(Credit: Barone Romano/Shutterstock)
MONTREAL, Quebec — That evening cocktail might be even more dangerous than drinkers bargained for — if they suffer from food allergies. A concerning new study has uncovered an alarming link between alcohol and severe allergic reactions to nuts, making holiday parties a potential minefield for health scares.
The discovery comes as part of the largest-ever Canadian investigation into life-threatening allergic reactions, offering crucial insights that could revolutionize emergency care for the millions who live with severe allergies.

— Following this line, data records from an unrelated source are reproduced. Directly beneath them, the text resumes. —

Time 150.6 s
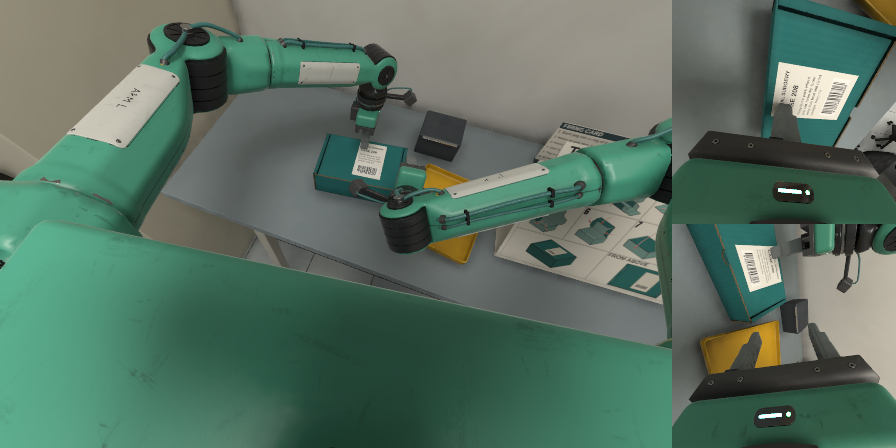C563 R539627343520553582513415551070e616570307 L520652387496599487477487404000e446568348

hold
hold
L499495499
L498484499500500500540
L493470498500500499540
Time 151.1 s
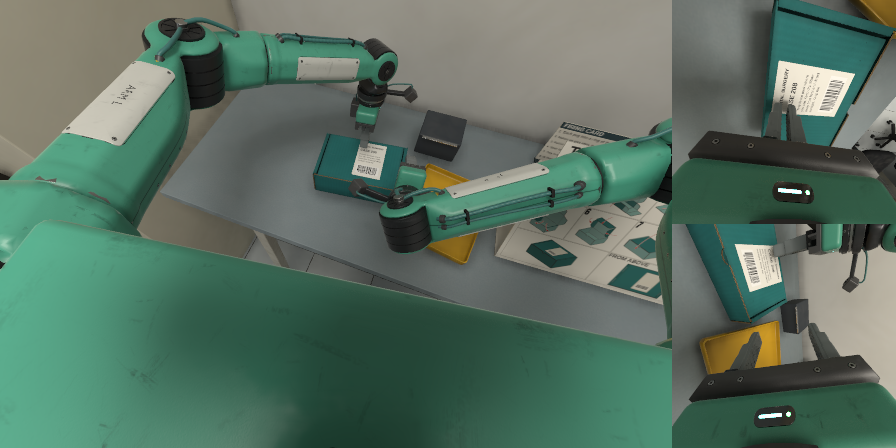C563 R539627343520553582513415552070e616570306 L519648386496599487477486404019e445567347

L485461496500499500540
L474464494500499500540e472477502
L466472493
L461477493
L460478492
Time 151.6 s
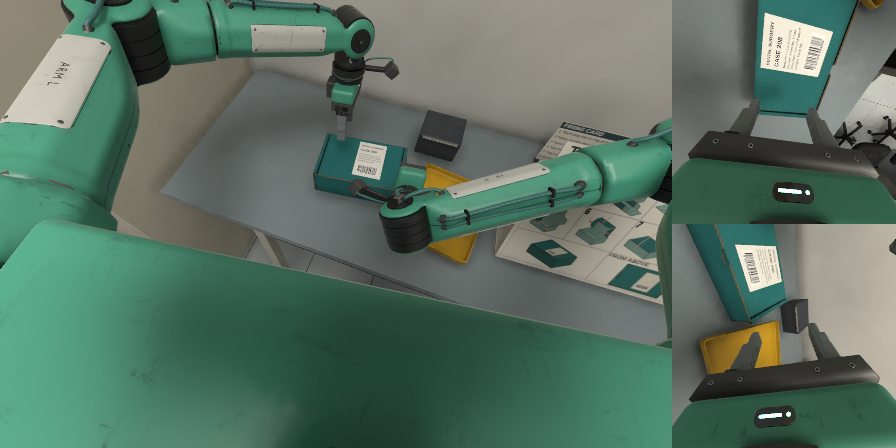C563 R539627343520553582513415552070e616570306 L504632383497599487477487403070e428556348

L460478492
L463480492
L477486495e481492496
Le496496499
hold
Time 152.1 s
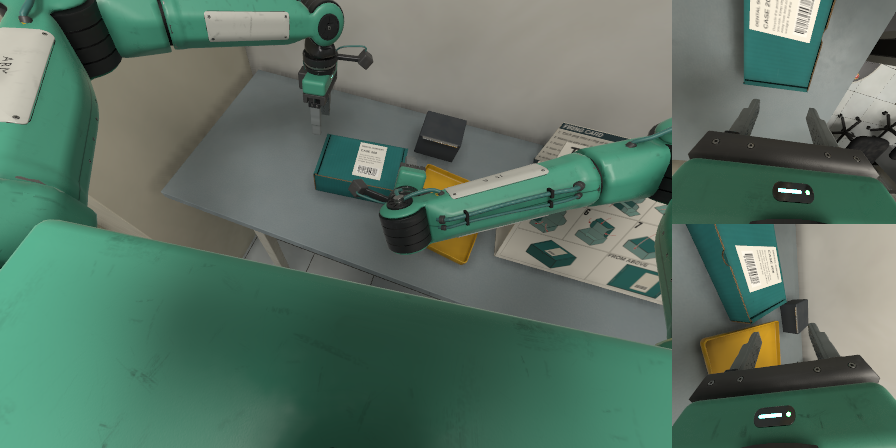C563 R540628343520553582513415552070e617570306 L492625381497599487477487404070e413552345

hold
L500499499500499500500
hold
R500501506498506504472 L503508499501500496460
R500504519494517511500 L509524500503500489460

“For doctors, spotting patterns could mean faster, life-saving treatment in emergencies. For people with allergies, understanding the role of alcohol and other triggers can help them make safer choices,” says lead author Roy Khalaf, a fourth-year medical student at McGill University’s Faculty of Medicine and Health Sciences, in a media release.

The study published in the International Archives of Allergy and Immunology, which tracked over 1,100 emergency cases across Canada over a decade, challenges previous assumptions about what causes severe allergic reactions, known as anaphylaxis, and how they manifest. While earlier research suggested medications were the primary trigger in adults, this study found that food allergies — particularly nuts — were the main culprit, responsible for over half of all cases.
Perhaps most striking was the discovery that alcohol consumption was linked to more severe reactions in people with nut allergies. This finding raises particular concerns about nut-flavored alcoholic beverages, which might expose unsuspecting consumers to trace amounts of allergens. Even artificial flavorings could pose risks, the researchers warn.
The team also identified distinct “fingerprints” for different types of allergic triggers. People experiencing reactions to tree nuts frequently reported throat tightness, while those stung by insects were more likely to develop dangerous drops in blood pressure. These patterns could help emergency room doctors diagnose and treat reactions more quickly — critical when minutes can mean the difference between life and death.
“With the holiday season’s abundance of nut-based treats and specialty beverages, the risk of accidental exposure to allergens requires careful attention,” Khalaf notes, adding that the findings could have implications for food and beverage labeling practices.
The study included adults of various ages, with an average age of 35.5. Among food triggers, peanuts (13.5%), shellfish (10.2%), and tree nuts (8.7%) were the most common culprits. Medications caused about 20% of reactions, with antibiotics being the most frequent trigger in this category.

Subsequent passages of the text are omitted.